Никто к ней не пришел. Неприятные переживания оставили еще одну царапину у нее на сердце.
28 декабря в редакцию «Вайкинга» снова звонили, пугали заложенной бомбой. Эндрю Уайли сообщил ему об этом по телефону, а затем сказал: «Со страхом теперь приходится считаться».
А потом наступил 1989 год, переменивший всю его жизнь.
В тот день, когда сожгли его книгу, он повез свою американскую жену смотреть Стоунхендж. До него дошли слухи о том, что затевалось в Брадфорде, и какая-то часть его «я» бурно против этого протестовала. Но ему не хотелось просидеть весь день на месте, дожидаясь, пока все кончится, чтобы потом отвечать на предсказуемые вопросы журналистов, не хотелось выставлять себя рабом уродливых обстоятельств. Несмотря на пасмурную погоду, они отправились к древним камням. Гальфрид Монмутский пишет, что Стоунхендж силой волшебства построил Мерлин.
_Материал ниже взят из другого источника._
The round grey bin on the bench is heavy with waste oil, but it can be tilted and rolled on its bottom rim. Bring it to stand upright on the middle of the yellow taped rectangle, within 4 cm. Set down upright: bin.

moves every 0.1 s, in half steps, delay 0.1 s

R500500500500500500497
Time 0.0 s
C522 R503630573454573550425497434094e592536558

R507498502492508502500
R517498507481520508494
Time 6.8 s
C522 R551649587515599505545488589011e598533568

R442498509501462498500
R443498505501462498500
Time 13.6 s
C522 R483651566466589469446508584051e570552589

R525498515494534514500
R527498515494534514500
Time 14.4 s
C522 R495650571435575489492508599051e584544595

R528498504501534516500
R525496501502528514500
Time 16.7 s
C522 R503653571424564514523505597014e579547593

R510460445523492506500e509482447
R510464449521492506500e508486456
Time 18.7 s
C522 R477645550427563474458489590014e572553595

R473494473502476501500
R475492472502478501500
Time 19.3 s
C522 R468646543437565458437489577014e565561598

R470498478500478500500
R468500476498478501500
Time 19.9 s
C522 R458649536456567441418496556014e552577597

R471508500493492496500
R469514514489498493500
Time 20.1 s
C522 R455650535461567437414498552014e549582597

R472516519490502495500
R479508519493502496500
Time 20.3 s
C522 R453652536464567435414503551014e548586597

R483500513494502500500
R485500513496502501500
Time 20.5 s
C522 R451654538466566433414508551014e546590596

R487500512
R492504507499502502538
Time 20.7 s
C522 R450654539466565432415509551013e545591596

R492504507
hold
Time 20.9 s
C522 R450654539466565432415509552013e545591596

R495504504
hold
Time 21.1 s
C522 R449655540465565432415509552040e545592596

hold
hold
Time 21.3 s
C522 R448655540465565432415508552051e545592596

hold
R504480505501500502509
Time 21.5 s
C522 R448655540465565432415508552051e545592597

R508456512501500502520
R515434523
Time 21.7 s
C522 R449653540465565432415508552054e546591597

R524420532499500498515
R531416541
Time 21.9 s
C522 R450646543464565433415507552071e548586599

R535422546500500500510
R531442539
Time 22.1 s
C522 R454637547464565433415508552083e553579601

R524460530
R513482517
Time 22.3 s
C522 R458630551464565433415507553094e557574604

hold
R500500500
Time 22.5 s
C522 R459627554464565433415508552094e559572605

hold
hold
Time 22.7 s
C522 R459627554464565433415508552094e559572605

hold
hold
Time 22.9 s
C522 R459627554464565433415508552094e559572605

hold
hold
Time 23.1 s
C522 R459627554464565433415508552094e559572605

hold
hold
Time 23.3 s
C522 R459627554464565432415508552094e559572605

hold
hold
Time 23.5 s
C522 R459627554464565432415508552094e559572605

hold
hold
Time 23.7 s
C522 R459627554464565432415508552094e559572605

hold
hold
Как источник Гальфрид большого доверия не внушает, но его версия симпатичнее, чем объяснения археологов, которые считают Стоунхендж то ли кладбищем, то ли капищем друидов. Он гнал машину и старался выкинуть из головы мысли о друидах. Всем религиозным культам, большим и малым, место в мусорной корзине истории — вот нашелся бы кто-нибудь, кто отправил бы их туда вместе с остальными детскими пережитками человечества, вроде плоской Земли или, скажем, луны, сделанной из головки сыра.
Мэриан была в полном своем великолепии. В иной день она, бывало, даже пугала его своим выкрученным максимум великолепием. Родом она была из Ланкастера, Пенсильвания, но на тамошних амишей не походила ни капли. Что бы она ни делала, во всем проявлялся ее собственный, вызывающе яркий стиль. Как-то, когда их пригласили в Букингемский дворец на прием на открытом воздухе, она вместо платья надела черную с блеском комбинацию, поверх накинула эффектное болеро, а голову украсила миниатюрной шляпкой. Лифчик она, вопреки настояниям дочери, надевать не стала. Так он и прохаживался по дворцовым лужайкам с женой, облаченной в нижнее белье без лифчика. Особы королевских кровей в уборах чистых основных цветов стояли в окружении обступивших их толпами гостей — как у скаковых лошадей, у каждой особы был свой огороженный загон. Самые большие скопления народа окружали королеву и Чарльза с Дианой, а фан-клуб принцессы Маргарет оказался до обидного жидким. «А вот интересно, — сказала Мэриан, — что там у королевы в сумочке?» Вопрос им обоим показался забавным, и они вдоволь посмеялись, придумывая, что она могла бы туда положить. Скажем, баллончик со слезоточивым газом. Или тампоны. Но только не деньги. Не таскать же с собой свои собственные портреты.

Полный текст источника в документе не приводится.